LOS ANGELES (The Hollywood Reporter) --- Kate Hudson is in negotiations and Robert Downey Jr. is in discussions to star in Franchise Pictures' drama "Alex and Emma" for director Rob Riener.

The project is aimed to go into production in the fall. Written by Jeremy Levin, the project is based on Feodor Dostoevski's short story The Gambler and is about a writer (Downey) and compulsive gambler who is under pressure to deliver his next novel. He hires a stenographer (Hudson) to transcribe his work and they fall in love in the process.”

It is correct that Dostoevesky dictated this short novel to a stenographer—a secretary with whom he fell in love with and married. He did so while writing Crime and Punishment and in order to fulfill an onerous contract with a rapacious publisher. It seems to be a slender framework for such an ambitious and expensive undertaking, but little else of the novel or the circumstances of its production could be used in a work aimed at the mulitplex at the local mall.

At one point, for example, Dostoevesky, having received some money from a publisher moved his family to Germany so he would have easier access to the roulette wheel. They reached a point where he left Anna penniless and pregnant in a hotel room for which they hadn’t paid and pawned her earrings to “try to catch up” at the casino.

According to one critic The Gambler is a small masterpiece in terms of social realism: a Balzacian picture of pride, cynicism, greed and of seedy Russians abroad.” (Albert J. Guerard, The Triumph of the Novel)

The Gambler has been subjected to the usual Freudian and Marxist interpretations—the only really notable thing about them is that the Freudian slant on it was written by old Sigmund himself. Which doesn’t make it any more or less correct, of course, but does give it pride of place among critical essays. Something like a Christian interpretation written by St. Paul or a Jewish one by Moses.

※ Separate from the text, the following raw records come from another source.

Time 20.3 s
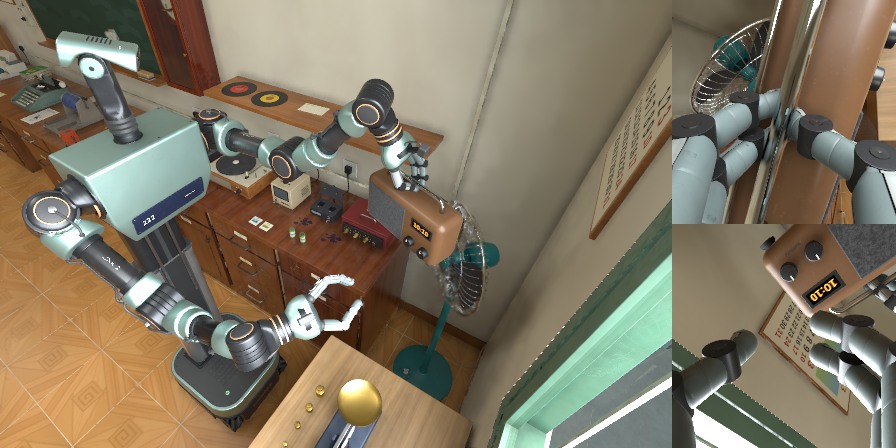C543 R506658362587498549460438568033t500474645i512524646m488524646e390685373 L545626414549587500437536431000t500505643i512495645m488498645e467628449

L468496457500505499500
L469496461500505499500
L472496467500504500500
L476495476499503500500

Dostoevesky was addicted to gambling—it was one of the many very dark aspects of his personality. He wrote to his wife that he was “a man devoured by the passion for gambling” after he had lost all the money he could borrow and beg, including train fare back to St. Petersburg she had sent him. Alexei, the protagonist and narrator of The Gambler shares many of the traits of his creator. He is impulsive bordering on irrational, is willing to defy the social hierarchy to bring attention to himself and is in the thrall of forces he feels he is unable to control.

Whether Reiner bases his movie on the novel, the circumstances of its composition or (most likely) a combination of both, he will have a very difficult task.